Figure from Velickovic et al. For a source node $i$ and destination node $j$, vectors $\vec{h_{i}}$ and $\vec{h_{j}}$ are the input feature vectors of nodes $i$ and $j$ in layer $l$. $\mathbf{W}$ is a learned affine projection matrix. $\mathbf{\vec{a}}$ is the learned attention function. The source and destination node input features are pushed through the attention layer as $\alpha_{i,j} = \sigma\Big(\vec{a}^{T}\mathbf{W}\Big(\vec{h_{i}} || \vec{h_{j}}\Big)\Big)$ where $\sigma$ is an activation function, and $\alpha_{i,j}$ the unnormalized attention that node $i$ pays to node $j$ in layer $l$. Attention weights are then passed through a softmax layer, mapping the attentions between [0,1].

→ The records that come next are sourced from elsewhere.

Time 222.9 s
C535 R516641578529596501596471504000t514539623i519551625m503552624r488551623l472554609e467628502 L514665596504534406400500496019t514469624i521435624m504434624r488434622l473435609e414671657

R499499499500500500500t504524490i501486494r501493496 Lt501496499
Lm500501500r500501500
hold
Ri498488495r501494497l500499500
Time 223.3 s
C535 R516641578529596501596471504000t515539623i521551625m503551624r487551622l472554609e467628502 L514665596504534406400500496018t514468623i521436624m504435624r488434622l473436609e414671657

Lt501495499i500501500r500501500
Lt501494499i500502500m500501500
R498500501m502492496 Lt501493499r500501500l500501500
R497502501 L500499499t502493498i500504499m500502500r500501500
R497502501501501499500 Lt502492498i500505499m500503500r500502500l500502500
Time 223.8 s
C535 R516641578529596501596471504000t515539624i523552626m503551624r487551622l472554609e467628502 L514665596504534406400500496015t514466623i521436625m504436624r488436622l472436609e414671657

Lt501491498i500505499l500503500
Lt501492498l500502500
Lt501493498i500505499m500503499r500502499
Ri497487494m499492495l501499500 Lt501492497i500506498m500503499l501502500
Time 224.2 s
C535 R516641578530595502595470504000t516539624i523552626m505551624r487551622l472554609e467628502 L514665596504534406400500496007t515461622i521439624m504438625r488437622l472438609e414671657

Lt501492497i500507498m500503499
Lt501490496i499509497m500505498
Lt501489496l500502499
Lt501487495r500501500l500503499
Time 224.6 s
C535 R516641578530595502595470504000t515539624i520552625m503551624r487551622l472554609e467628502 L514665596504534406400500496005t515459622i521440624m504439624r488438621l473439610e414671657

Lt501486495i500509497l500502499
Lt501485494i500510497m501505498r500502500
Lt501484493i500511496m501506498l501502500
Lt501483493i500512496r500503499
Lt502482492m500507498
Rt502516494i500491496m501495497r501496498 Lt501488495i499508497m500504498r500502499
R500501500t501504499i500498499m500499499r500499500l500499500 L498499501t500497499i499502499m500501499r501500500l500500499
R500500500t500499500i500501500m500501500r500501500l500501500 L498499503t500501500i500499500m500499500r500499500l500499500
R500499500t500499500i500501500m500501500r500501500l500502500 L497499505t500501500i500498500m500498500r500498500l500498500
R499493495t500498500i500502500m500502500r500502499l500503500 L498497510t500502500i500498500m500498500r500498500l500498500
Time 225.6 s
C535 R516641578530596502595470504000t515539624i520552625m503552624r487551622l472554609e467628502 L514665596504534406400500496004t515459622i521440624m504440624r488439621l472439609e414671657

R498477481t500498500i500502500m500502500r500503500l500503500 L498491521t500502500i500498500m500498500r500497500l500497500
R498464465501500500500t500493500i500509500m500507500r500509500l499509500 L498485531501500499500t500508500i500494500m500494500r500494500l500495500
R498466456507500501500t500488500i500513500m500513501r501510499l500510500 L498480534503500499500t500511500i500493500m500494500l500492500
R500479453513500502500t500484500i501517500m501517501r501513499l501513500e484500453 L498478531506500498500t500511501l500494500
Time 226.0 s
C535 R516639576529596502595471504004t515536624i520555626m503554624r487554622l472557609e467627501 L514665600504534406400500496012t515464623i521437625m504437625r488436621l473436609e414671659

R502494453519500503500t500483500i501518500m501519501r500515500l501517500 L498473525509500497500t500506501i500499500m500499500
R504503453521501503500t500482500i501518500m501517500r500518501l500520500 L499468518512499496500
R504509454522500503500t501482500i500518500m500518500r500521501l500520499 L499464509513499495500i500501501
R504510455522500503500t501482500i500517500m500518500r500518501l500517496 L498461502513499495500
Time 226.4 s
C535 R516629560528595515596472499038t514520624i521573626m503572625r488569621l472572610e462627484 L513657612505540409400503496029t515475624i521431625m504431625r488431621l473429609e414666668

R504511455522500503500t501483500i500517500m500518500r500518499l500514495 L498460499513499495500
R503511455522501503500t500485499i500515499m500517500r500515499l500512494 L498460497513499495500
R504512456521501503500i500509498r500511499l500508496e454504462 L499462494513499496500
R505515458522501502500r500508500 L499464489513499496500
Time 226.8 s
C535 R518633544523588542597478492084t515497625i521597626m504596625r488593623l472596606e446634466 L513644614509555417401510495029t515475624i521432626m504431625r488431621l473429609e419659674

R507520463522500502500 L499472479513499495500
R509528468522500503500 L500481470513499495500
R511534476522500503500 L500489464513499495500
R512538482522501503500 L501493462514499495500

However, GATs are not without their pitfals, as noted by Wang et al. Notably, the authors point to two important issues that GATs suffer from: overfitting of attention values and oversmoothing of signals across class boundaries. The authors propose that GATs overfit the attention function because the learning process is driven only by classification error, with complexity $O(|V|)$ i.e. the number of nodes in the graph. With regards to oversmoothing, the authors note that a single attention layer can be viewed as a form of Laplacian smoothing:

$$\begin{align} Y = AX^{l} \end{align}$$

where $A_{n \times n}$ is the attention weight matrix with $A_{i,j} = \alpha_{i,j}$ if $j \in \mathcal{N_{i}}$ and $0$ otherwise. Because $\sum_{j\in \mathcal{N_{i}}} \alpha_{i,j} = 1$, we can view $A$ as a random walk transition probability matrix. If we assume that graph $G=(V,E)$ has $K$ connected components, repeated application of $A$ to $X$ distributed over $G$ will result in a stationary distribution of node features within each connected component – that is, the features vectors of the nodes within each connected component will converge on the component mean. However, as the authors point out, we typically have multiple layers $l_{1}\dots l_{j}$, each with their own attention matrix $A_{1} \dots A_{j}$, each representing a unique transition probability matrix. Because we generally do not have disconnected components, nodes from different classes will be connected – consequentially, deep GAT networks will mix and smooth signals from different adjacent components, resulting in classification performance that worsens with network depth. Importantly, multi-head attention networks do not alleviate this convergence issue – each head can be viewed as a unique probability transition matrix, which all suffer from the same oversmoothing issue as $l \rightarrow \infty$.

Wang et al. propose to incorporate two margin-based constraints into the learning process. The first constraint, $\mathcal{L_{g}}$, addresses the overfitting issue, by enforcing that learned attentions between adjacent pairs of nodes be higher than attentions between distant pairs of nodes.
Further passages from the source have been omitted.